A method to detect metal-drug complexes and their interactions with pathogenic bacteria via graphene nanosheet assist laser desorption/ionization mass spectrometry and biosensors

A new method was proposed to probe the interactions between transition metals of Fe(II), Fe(III), Cu(II) with a non steroidal anti-inflammatory drug (NSAID), flufenamic acid (FF) using graphene as a matrix for Graphene assisted laser desorption ionization mass spectrometry (GALDI-MS).
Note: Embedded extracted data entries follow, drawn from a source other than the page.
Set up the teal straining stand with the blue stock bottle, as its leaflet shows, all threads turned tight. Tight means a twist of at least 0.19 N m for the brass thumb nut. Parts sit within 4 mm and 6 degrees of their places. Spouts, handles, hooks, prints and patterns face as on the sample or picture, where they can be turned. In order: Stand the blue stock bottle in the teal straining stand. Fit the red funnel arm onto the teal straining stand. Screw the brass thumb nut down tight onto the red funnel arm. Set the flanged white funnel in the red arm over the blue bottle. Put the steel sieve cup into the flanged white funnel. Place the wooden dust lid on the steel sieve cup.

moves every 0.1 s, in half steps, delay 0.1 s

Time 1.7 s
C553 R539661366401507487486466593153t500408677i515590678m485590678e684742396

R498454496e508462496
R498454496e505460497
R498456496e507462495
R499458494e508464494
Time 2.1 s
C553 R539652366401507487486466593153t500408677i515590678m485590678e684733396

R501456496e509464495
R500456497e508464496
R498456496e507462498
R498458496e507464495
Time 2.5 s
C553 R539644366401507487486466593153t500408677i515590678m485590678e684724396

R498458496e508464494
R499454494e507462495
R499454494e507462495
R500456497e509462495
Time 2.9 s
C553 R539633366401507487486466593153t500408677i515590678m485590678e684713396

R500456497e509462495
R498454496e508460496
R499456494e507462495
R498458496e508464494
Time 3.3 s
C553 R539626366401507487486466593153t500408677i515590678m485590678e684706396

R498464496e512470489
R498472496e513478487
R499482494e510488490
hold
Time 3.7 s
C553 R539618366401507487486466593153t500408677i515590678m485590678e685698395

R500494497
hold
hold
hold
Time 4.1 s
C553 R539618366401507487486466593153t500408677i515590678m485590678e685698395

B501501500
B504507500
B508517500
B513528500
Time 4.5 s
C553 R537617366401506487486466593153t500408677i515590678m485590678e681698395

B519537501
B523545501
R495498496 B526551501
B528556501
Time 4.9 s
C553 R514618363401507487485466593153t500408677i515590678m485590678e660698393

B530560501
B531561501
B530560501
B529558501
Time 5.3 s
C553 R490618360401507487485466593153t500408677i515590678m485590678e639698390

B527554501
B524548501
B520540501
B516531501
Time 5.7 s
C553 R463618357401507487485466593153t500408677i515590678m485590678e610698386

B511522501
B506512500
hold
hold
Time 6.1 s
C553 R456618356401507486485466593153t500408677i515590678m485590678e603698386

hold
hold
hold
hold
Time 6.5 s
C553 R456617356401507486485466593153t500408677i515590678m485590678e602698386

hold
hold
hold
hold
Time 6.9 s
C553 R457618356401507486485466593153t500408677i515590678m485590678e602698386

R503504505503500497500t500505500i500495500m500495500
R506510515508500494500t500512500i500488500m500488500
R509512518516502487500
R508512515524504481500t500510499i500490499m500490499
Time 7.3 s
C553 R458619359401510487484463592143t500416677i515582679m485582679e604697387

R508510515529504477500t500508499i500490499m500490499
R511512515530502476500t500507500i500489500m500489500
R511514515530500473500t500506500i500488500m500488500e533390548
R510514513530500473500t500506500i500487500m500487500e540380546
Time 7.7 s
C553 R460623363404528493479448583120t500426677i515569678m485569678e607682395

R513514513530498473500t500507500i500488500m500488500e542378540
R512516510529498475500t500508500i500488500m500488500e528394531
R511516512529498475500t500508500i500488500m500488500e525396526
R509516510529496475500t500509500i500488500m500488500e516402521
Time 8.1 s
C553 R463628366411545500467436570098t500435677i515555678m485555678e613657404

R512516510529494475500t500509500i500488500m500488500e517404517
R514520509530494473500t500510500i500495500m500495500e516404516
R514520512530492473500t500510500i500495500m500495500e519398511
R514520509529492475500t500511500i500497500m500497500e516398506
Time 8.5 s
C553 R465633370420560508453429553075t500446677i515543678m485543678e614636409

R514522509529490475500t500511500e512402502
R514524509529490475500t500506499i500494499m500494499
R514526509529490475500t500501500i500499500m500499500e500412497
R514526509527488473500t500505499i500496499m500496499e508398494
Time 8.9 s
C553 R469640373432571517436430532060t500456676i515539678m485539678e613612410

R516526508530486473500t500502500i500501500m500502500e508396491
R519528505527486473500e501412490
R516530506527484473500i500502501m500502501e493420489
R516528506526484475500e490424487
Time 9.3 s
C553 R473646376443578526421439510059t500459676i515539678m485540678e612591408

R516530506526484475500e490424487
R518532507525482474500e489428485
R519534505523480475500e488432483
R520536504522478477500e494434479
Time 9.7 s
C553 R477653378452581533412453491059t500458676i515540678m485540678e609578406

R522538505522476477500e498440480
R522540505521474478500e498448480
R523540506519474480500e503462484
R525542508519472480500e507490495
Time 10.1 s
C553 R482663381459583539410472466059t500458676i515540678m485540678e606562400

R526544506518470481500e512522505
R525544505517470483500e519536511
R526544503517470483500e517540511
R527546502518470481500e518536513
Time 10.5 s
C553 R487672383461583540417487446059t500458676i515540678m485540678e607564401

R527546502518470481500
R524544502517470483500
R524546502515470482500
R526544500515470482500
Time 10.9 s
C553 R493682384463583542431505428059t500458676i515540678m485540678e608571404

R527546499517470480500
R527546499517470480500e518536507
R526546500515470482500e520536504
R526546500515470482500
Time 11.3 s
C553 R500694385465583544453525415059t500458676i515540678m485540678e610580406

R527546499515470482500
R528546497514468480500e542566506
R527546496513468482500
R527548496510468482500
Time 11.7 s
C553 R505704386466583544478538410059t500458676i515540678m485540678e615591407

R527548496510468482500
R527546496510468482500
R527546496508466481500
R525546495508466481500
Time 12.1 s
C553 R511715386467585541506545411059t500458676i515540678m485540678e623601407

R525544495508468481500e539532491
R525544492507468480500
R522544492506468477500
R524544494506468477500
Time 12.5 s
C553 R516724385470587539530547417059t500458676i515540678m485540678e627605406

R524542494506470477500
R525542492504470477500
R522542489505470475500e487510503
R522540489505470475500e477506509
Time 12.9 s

Metal-drug complexation was confirmed via UV absorption spectroscopy, fluorescence spectroscopy, pH meter, and change in solution conductivity. The optimal molar ratios for these complexation interactions are stoichiometry 1:2 in both Cu(II) and Fe(II) complexes, and 1:3 in Fe(III) complexes at physiological pH (7.4). Metal complexation of the drug could enhance fluorescence for 20 fold which is due to the charge transfer reaction or increase rigidity of the drug. The main interaction between graphene and flufenamic acid is the Pi-Pi interaction which allows us to probe the metal-drug complexation. The GALDI-MS could sensitively detect the drug at m/z 281.0 Da (protonated molecule) with detection limit 2.5 pmol (1.0 mu M) and complexation at m/z 661.0, 654.0 and 933.0 Da corresponding to [Cu(II)(FF)(2)(H2O)(2) + H](+), [Fe(II)(FF)(2)(H2O)(2) + H](+) and [Fe(III)(FF)(3)(H2O)(2) + H](+), respectively (with limit of detection (LOD) 2.0 pmol (10.0 mu M). Matrix assisted laser desorption ionization mass spectrometry (MALDI-MS) spectra show change in the protein profile of intact pathogenic bacteria (Pseudomonas aeroginosa, Staphylococcus aureus). The change in the ionization ability (mainly proton affinity) of pathogenic bacteria may be due to the interactions between the bacteria with the drug (or its complexes). Shielding carboxylic group by metals and increase the confirmed the affinity of the drug and its complexes toward the biological metals. The complexes demonstrated sensitive change of bacteria lysate in the MALDI-MS spectra. The increased demand for high-throughput analysis of pathogenic bacteria attracts us to probe the interaction with drug and its complexes by fluorescence spectroscopy. When the bacteria and the drug (or its complexes) were mixed, the photoluminescence of drug (or its complexes) was enhanced while the bacteria no longer exhibit photoluminescent capability. The fluorescence spectra confirmed the interactions between the pathogenic bacteria with the flufenamic acid (drug) and its metal complexes for highly sensitive detection of bacteria by the proposed biosensor method.